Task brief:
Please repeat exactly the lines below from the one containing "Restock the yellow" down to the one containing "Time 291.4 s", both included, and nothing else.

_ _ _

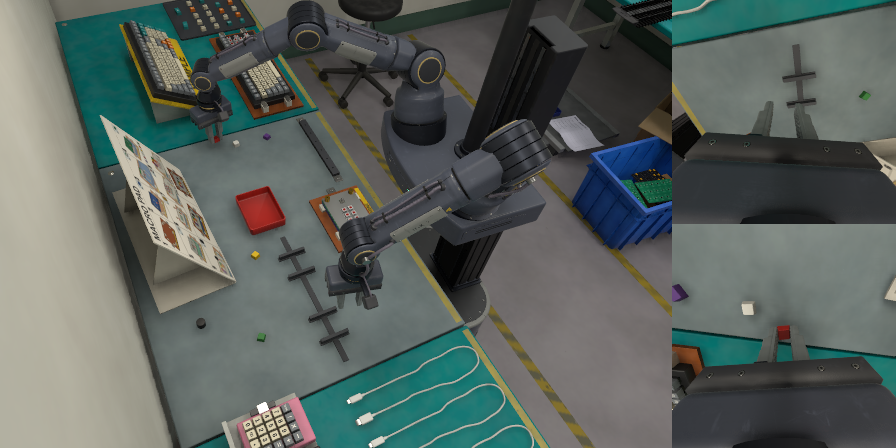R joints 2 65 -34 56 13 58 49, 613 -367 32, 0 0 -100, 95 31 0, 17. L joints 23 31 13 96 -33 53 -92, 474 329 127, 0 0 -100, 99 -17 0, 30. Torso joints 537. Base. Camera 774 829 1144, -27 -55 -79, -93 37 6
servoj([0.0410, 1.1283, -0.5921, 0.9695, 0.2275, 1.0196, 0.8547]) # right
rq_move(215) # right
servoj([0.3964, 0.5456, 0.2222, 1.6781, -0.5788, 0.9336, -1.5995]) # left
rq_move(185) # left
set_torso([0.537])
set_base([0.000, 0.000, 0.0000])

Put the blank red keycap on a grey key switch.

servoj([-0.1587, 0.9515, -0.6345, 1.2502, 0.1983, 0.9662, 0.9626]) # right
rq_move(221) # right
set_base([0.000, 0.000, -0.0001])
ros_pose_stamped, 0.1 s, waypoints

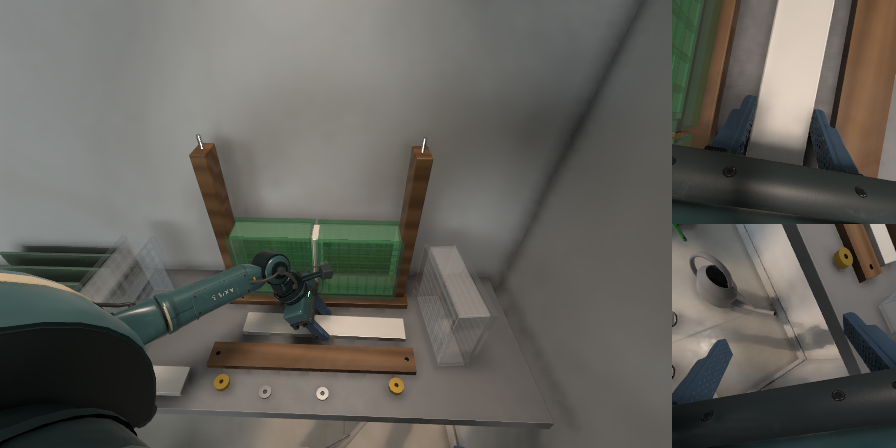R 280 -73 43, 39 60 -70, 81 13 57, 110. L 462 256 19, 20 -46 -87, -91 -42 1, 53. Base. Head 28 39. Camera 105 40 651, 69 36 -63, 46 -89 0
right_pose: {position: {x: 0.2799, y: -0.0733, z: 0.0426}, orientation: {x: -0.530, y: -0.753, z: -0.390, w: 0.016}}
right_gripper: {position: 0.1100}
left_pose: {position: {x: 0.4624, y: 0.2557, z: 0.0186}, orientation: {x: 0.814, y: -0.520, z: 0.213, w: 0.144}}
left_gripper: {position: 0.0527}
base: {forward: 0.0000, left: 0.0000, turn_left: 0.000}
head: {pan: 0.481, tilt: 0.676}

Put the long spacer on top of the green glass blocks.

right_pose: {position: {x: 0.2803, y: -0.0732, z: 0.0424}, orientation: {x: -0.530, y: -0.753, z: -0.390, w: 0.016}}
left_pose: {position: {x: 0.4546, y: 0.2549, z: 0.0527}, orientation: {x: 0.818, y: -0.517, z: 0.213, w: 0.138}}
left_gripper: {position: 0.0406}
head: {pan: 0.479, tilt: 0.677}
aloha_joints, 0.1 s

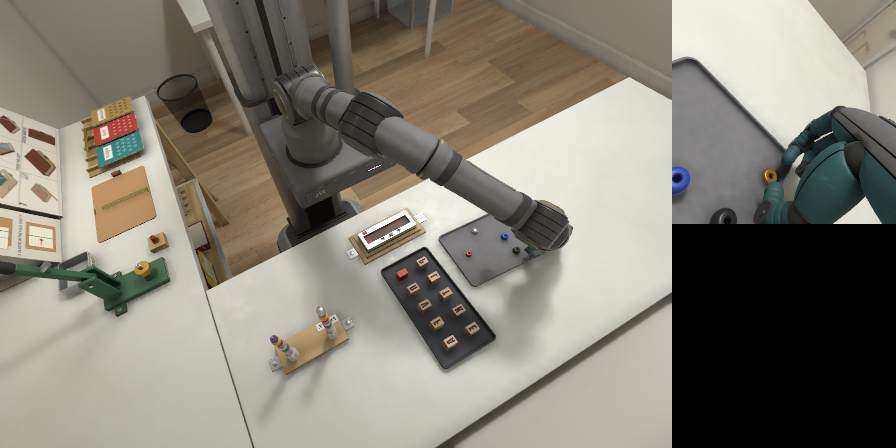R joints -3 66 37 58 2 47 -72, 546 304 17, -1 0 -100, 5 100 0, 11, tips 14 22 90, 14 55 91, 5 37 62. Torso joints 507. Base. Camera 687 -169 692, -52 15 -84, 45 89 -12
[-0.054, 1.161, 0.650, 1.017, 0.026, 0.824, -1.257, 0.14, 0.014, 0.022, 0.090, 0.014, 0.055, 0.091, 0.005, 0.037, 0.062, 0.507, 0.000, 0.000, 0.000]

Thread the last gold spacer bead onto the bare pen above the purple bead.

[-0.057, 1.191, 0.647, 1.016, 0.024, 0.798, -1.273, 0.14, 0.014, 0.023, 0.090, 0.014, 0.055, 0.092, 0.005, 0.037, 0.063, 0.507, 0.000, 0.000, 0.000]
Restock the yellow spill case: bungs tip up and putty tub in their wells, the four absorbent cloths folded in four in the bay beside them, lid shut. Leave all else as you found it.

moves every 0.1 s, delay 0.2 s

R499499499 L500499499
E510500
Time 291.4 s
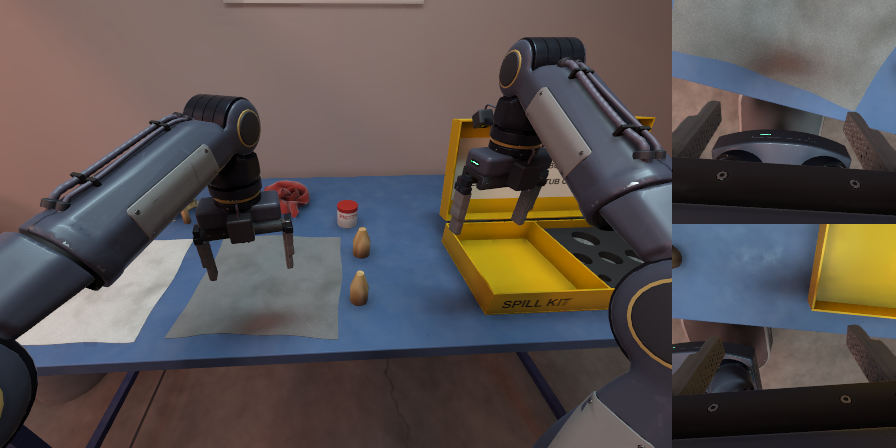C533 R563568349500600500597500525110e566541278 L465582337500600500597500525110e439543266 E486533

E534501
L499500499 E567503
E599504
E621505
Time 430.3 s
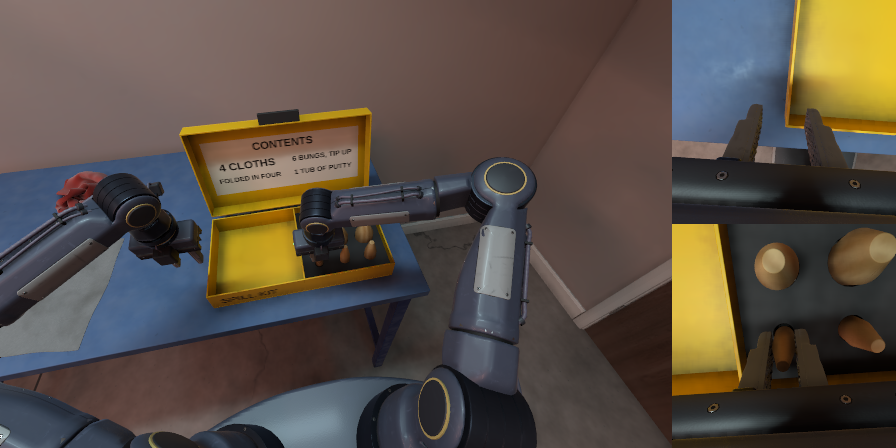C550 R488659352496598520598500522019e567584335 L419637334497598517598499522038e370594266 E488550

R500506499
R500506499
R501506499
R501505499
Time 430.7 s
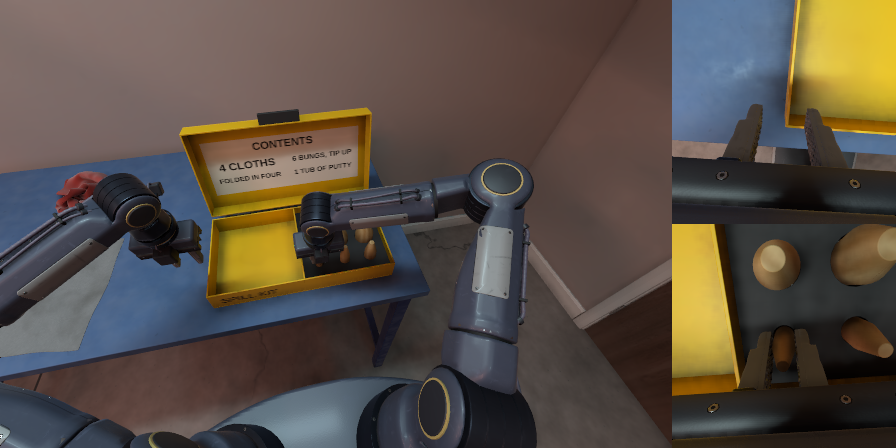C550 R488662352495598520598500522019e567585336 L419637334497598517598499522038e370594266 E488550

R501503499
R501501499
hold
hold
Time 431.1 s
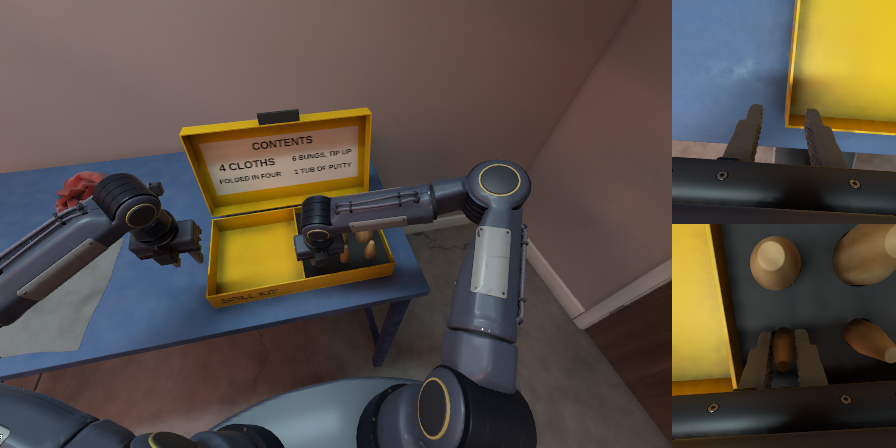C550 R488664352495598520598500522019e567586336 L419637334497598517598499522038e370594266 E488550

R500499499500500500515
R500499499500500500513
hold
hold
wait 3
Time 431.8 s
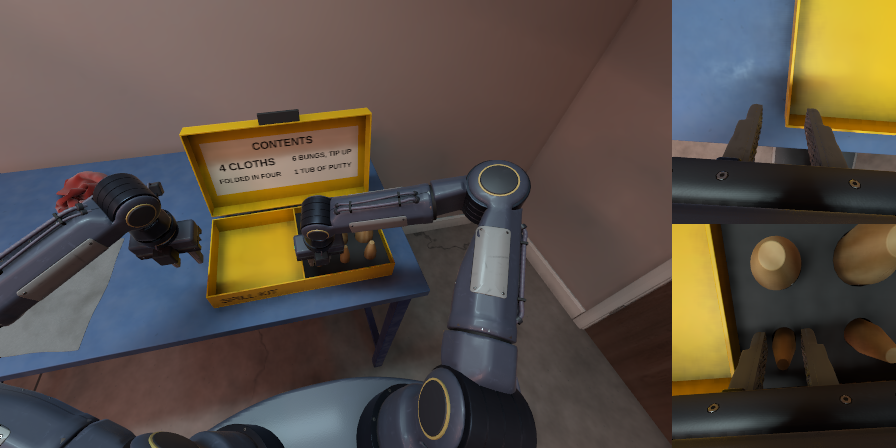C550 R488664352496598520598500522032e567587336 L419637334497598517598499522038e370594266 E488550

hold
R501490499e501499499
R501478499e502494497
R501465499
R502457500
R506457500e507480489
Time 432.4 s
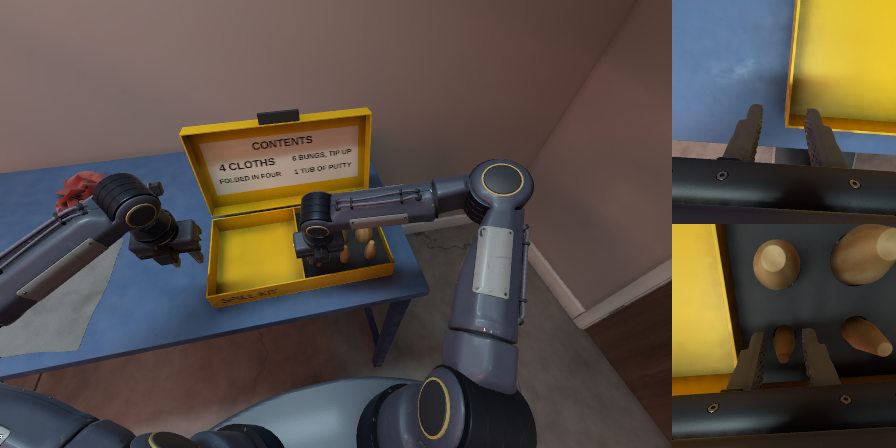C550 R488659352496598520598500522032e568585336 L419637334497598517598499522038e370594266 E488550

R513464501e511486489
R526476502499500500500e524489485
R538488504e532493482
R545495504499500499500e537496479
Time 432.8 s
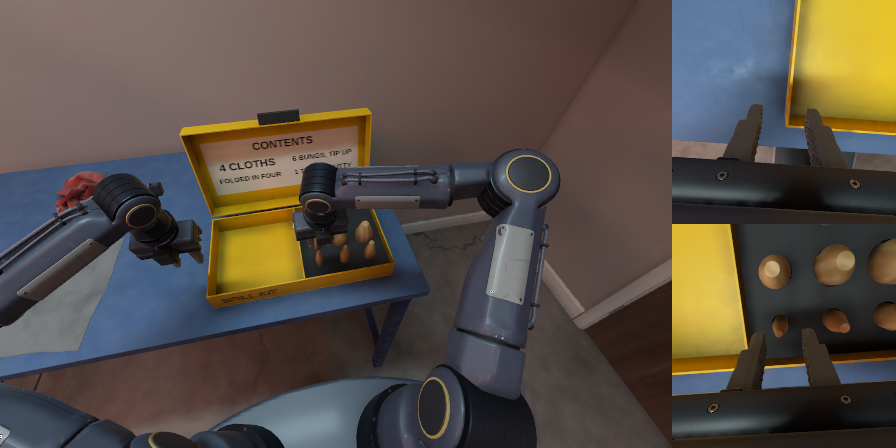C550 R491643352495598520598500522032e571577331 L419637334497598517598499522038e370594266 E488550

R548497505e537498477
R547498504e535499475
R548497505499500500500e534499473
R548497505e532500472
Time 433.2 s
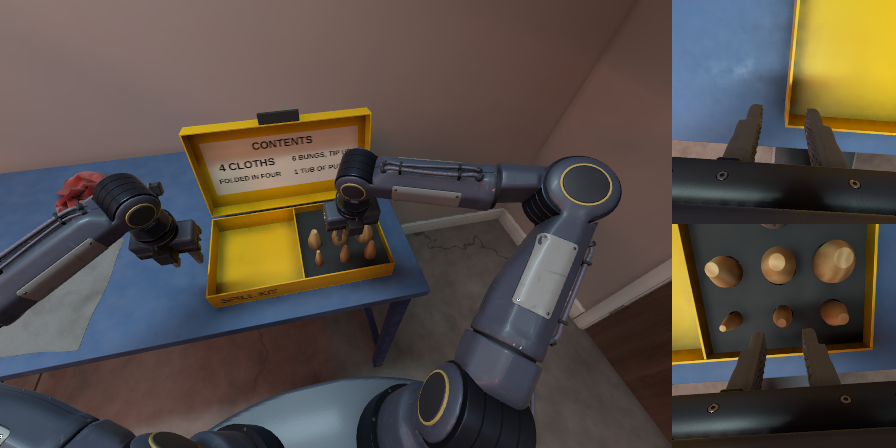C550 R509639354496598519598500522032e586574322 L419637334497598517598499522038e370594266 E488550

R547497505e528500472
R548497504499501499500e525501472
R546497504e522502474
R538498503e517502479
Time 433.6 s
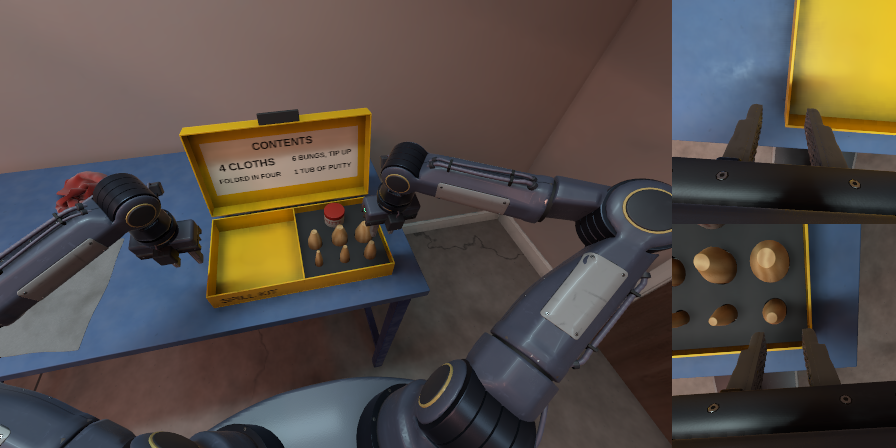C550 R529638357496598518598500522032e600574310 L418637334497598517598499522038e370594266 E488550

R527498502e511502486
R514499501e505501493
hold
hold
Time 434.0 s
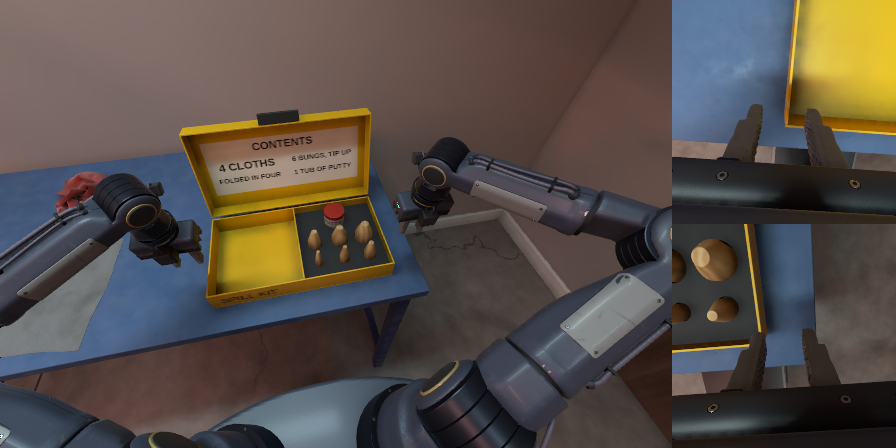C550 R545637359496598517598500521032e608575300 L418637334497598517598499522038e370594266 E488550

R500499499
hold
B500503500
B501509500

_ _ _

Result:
Restock the yellow spill case: bungs tip up and putty tub in their wells, the four absorbent cloths folded in four in the bay beside them, lid shut. Leave all else as you found it.

moves every 0.1 s, delay 0.2 s

R499499499 L500499499
E510500
Time 291.4 s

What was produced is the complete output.